RecommendationFinder is used in several places to produce "Did you mean...?" suggestions when variables or keywords are not found. It performs fuzzy string matching over all candidates, which is O(n×m) per lookup.

Affected locations

  1. robot.variables.notfound.variable_not_found() — iterates over all variable candidates
  2. robot.running.namespace.KeywordRecommendationFinder — iterates over all keywords from all libraries and resources (also affects --dryrun, since KeywordRunner passes recommend_on_failure=True by default)

(A third location in parsing.lexer.settings operates on a small fixed set of setting names, so it is not a performance concern.)

Note that there is already a TODO comment in

# TODO: Consider changing the default value of `recommend_on_failure` to False.

For tools that use Robot Framework's variable resolution programmatically (e.g., IDE language servers, static analysis tools, like RobotCode ), variable_not_found() may be triggered thousands of times during analysis. In large projects with many variables, this becomes a critical bottleneck.

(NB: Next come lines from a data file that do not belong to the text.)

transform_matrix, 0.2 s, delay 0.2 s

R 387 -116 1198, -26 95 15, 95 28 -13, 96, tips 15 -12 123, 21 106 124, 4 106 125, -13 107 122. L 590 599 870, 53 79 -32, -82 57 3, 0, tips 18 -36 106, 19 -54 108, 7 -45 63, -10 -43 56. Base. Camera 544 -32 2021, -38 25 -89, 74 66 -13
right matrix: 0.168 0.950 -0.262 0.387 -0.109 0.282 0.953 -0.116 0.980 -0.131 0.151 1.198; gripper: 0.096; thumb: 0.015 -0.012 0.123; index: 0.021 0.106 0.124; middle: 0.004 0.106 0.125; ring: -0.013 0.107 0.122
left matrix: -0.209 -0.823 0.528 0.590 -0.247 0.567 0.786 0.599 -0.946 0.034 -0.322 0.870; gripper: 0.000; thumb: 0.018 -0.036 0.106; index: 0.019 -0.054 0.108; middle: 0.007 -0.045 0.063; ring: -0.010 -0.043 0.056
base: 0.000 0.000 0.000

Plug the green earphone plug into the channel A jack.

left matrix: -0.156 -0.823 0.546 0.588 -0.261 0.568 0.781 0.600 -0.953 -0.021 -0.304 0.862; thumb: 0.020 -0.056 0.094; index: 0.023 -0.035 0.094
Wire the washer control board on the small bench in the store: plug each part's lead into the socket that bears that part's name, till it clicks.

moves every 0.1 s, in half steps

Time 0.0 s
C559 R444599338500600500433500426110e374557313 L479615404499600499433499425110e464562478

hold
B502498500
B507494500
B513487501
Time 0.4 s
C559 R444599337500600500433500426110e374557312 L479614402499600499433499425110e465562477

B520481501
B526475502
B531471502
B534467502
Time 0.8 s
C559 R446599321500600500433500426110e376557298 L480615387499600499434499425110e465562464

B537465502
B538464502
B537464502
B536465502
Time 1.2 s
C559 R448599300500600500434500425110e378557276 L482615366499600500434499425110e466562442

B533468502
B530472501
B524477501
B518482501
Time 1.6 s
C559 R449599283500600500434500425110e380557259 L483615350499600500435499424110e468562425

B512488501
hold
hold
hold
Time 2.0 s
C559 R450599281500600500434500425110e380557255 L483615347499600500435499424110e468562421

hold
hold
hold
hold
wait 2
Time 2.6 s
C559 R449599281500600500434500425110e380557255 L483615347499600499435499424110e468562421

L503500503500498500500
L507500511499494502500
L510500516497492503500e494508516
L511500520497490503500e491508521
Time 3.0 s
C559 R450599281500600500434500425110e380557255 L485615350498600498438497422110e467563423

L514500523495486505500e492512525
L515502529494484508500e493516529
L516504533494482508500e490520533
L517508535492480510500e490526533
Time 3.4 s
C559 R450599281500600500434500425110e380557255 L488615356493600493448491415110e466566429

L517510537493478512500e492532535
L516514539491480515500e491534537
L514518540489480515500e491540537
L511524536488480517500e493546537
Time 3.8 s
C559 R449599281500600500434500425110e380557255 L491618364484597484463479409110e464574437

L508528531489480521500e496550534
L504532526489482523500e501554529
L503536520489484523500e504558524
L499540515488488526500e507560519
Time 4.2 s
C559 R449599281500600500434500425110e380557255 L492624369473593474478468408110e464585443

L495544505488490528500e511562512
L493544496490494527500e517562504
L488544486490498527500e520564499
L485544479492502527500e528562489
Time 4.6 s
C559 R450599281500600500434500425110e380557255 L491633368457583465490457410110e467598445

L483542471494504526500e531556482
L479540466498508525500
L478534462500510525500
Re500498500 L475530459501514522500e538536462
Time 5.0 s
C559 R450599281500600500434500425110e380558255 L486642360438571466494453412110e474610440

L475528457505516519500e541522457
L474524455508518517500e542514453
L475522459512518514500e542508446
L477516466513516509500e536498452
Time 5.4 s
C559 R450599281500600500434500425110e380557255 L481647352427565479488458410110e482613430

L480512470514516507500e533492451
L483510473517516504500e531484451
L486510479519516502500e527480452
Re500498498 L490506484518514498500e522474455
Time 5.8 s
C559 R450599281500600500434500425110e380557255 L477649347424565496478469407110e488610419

Real-world impact: Analyzing 375 Robot Framework files took over 30 minutes, with the vast majority of time spent in RecommendationFinder. After monkey-patching variable_not_found to skip recommendations, the same analysis completes in under a minute. See: robotcodedev/robotcode#587

The KeywordRecommendationFinder in namespace.py has the same O(n×m) characteristic, though it primarily affects runtime execution and --dryrun rather than static analysis. RobotCode does not use RF's runtime namespace for keyword resolution, so this is not triggered in our case, but other tools or --dryrun with many missing keywords could be affected.

Current workaround

In RobotCode, we now monkey-patch variable_not_found across all modules that import it (robot.variables.notfound, finders, evaluation, store, robot.variables) to replace it with a version that simply raises VariableError without calling RecommendationFinder. This works, but it's fragile — it depends on internal module structure and could break with any refactoring of the robot.variables package.

Suggestion

A simple global flag like RECOMMENDATIONS_ENABLED (e.g., on RecommendationFinder or in robot.utils.recommendations) that can be set to False to skip all fuzzy matching would be sufficient and avoid the need for monkey-patching.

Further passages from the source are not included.